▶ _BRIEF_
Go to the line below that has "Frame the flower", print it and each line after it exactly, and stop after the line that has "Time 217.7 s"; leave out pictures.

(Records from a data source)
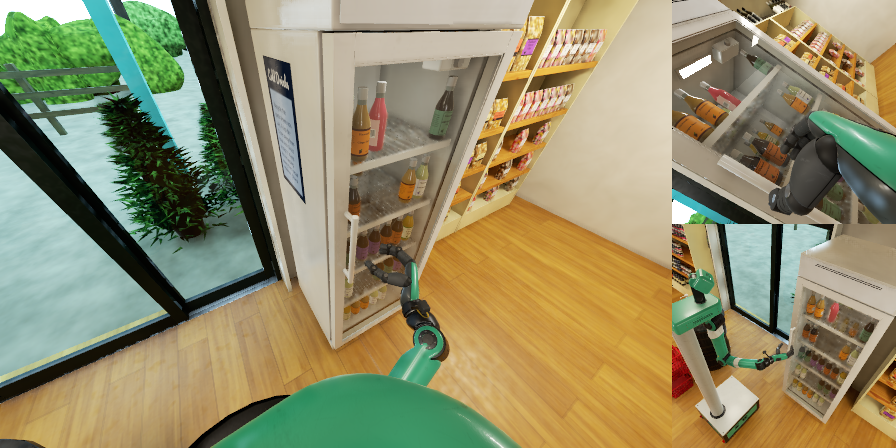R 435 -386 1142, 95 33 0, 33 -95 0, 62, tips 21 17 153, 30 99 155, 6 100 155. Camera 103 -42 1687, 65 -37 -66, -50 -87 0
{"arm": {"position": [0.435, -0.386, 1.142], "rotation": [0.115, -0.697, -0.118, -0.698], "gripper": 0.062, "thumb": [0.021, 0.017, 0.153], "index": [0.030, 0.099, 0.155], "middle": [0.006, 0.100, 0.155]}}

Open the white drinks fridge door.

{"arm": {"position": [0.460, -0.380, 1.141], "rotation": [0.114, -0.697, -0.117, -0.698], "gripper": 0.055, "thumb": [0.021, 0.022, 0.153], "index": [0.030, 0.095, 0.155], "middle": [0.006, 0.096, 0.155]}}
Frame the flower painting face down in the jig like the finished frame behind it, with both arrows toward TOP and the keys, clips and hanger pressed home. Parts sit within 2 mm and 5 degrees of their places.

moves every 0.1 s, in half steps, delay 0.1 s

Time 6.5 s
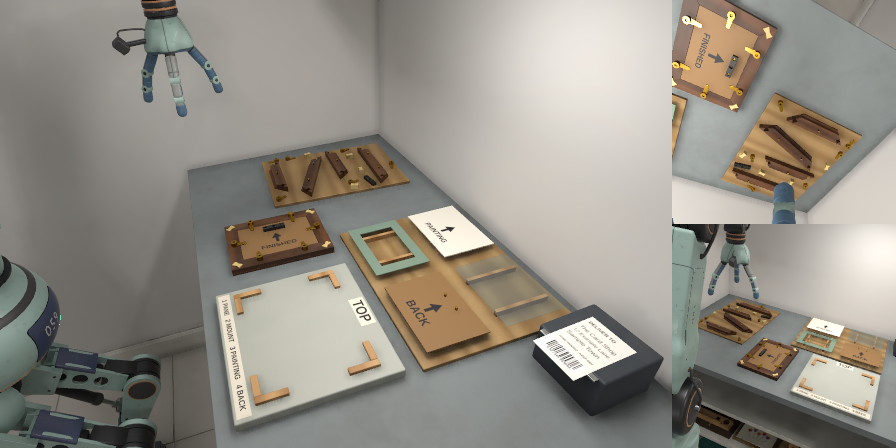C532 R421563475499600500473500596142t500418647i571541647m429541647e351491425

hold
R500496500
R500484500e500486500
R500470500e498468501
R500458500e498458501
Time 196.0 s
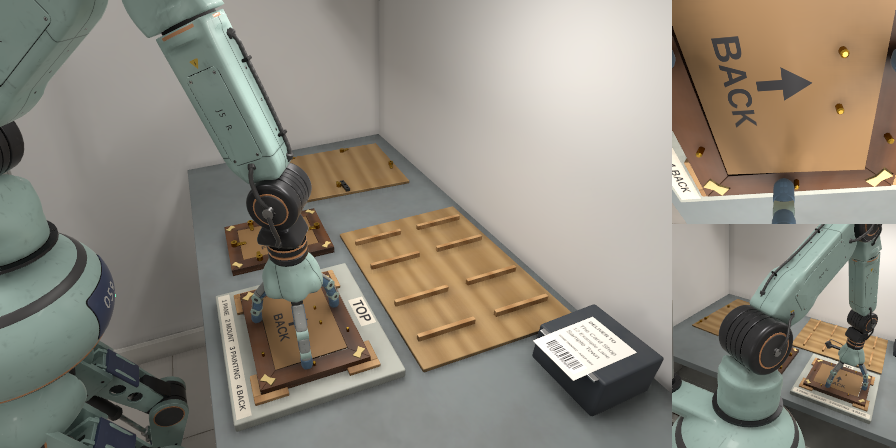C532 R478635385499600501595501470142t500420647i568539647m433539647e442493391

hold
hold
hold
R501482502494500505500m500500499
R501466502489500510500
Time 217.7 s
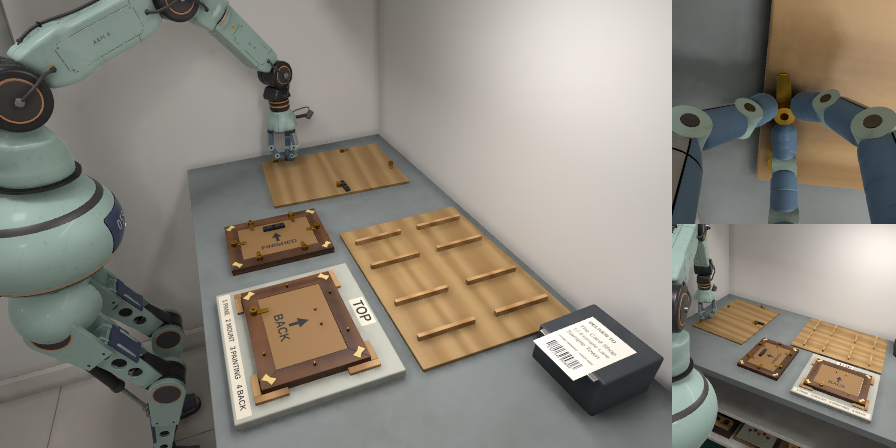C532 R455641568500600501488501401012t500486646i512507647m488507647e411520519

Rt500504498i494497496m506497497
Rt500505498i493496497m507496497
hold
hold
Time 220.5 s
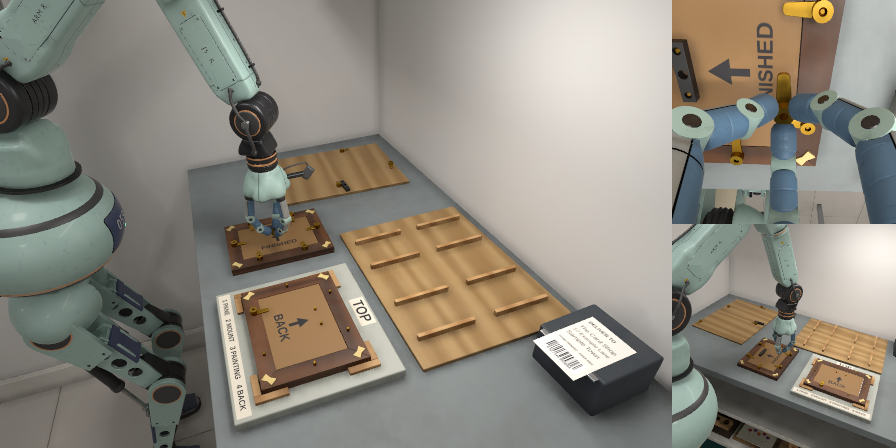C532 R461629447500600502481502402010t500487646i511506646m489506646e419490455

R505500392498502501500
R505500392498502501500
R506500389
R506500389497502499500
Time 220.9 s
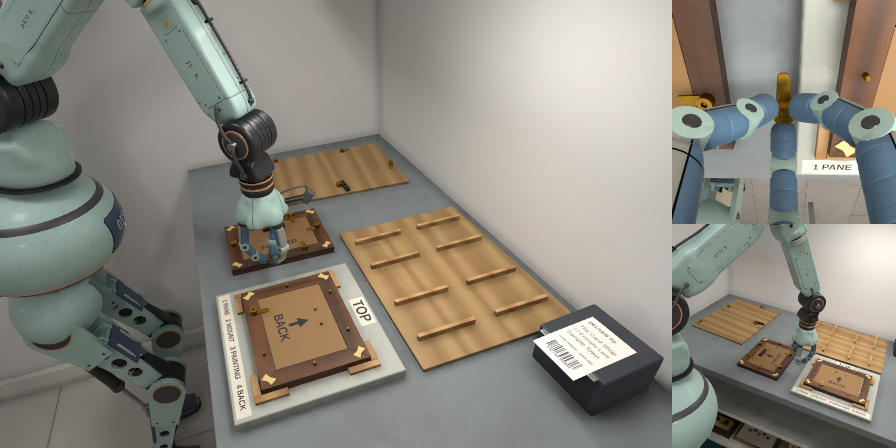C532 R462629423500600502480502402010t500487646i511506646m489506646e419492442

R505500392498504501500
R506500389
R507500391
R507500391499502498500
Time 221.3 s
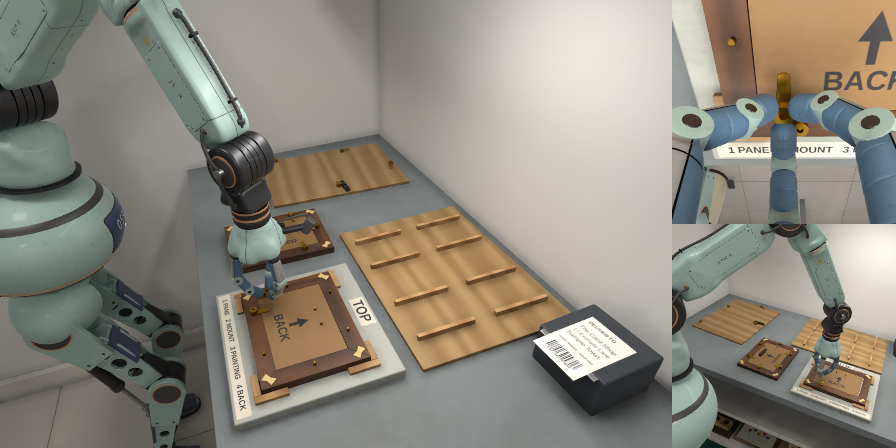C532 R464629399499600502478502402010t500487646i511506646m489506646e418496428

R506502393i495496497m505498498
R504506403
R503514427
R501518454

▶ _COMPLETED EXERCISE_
Frame the flower painting face down in the jig like the finished frame behind it, with both arrows toward TOP and the keys, clips and hanger pressed home. Parts sit within 2 mm and 5 degrees of their places.

moves every 0.1 s, in half steps, delay 0.1 s

Time 6.5 s
C532 R421563475499600500473500596142t500418647i571541647m429541647e351491425

hold
R500496500
R500484500e500486500
R500470500e498468501
R500458500e498458501
Time 196.0 s
C532 R478635385499600501595501470142t500420647i568539647m433539647e442493391

hold
hold
hold
R501482502494500505500m500500499
R501466502489500510500
Time 217.7 s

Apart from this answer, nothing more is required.